Le miroir aux alouettes de la transition énergétique. Le PDG du géant français de l’énergie TotalEnergies, Patrick Pouyanné, a estimé dimanche au Forum économique mondial à Ryad que l’hydrogène vert était à «un stade embryonnaire», et que la priorité devait être donnée aux biocarburants obtenus à partir de la biomasse pour réduire les émissions.
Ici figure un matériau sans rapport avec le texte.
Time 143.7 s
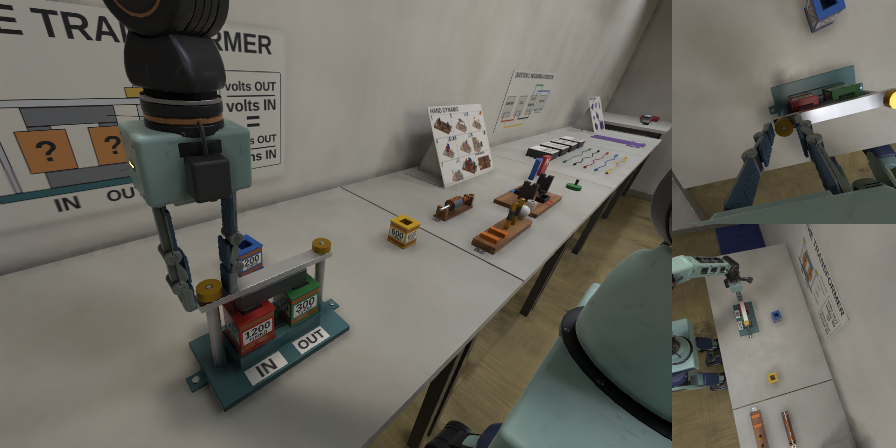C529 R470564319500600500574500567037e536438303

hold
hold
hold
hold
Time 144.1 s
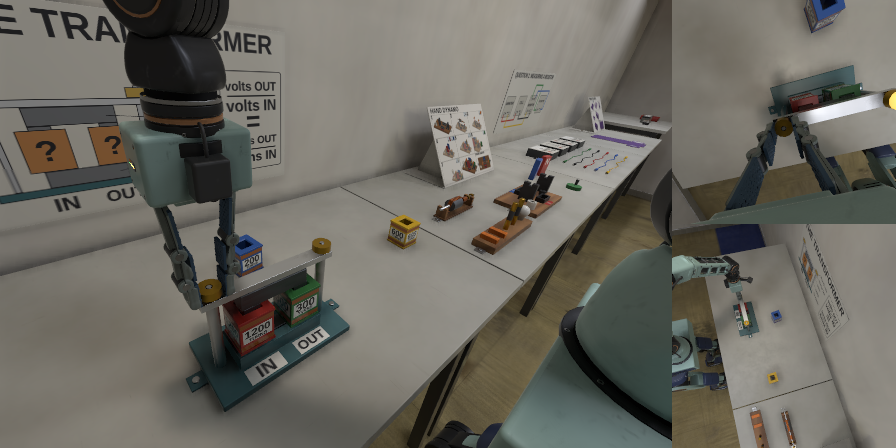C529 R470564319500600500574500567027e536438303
Souvent présentée comme le Graal de la décarbonation, la filière de l’hydrogène bas carbone (produit à partir d’électricité d’origine renouvelable ou nucléaire) peine à décoller en raison d’une demande très incertaine et du faible déploiement des électrolyseurs, ces machines qui extraient l’hydrogène de l’eau grâce à un courant électrique, une technologie encore très coûteuse. «Reconnaissons que nous n’en sommes qu’au stade embryonnaire et cessons de parler de 10, 20 millions de tonnes», a déclaré le PDG de TotalEnergies en référence aux objectifs très ambitieux de l’Union Européenne pour la production annuelle. «Cela n’a aucun sens. Soyons sérieux et trouvons la bonne feuille de route», a-t-il commenté.
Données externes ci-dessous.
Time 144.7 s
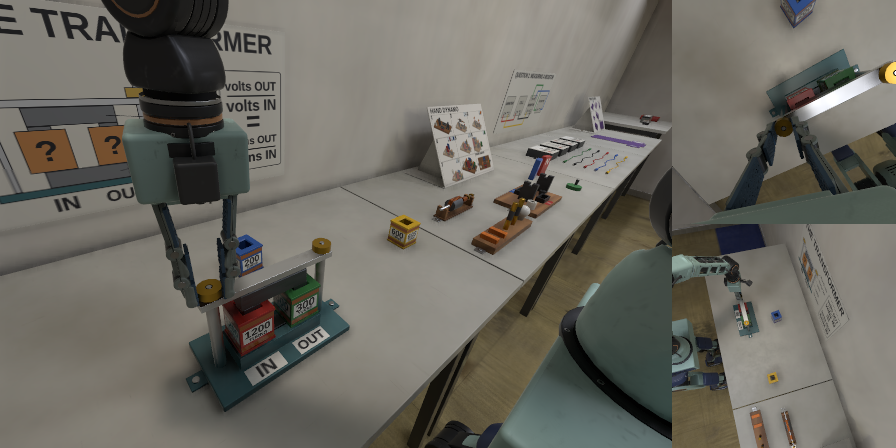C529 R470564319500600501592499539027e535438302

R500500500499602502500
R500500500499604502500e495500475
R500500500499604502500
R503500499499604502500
La Commission européenne a indiqué vouloir produire 20 millions de tonnes d’hydrogène bas carbone par an dès 2030. Or une étude du Commissariat à l’énergie atomique français a révélé le mois dernier que la demande industrielle en hydrogène bas carbone s’élèverait à seulement 2,5 millions de tonnes par an d’ici à 2030 et 9 millions de tonnes en 2040. Dans le monde, le plus important électrolyseur a été mis en service par la Chine en juillet 2023, pour une capacité de 260 MW et une production attendue de 20.000 tonnes d’hydrogène bas carbone par an. «Un seul, pas dix, un seul», a observé Patrick Pouyanné, qui juge la technologie des électrolyseurs «assez immature, en fait».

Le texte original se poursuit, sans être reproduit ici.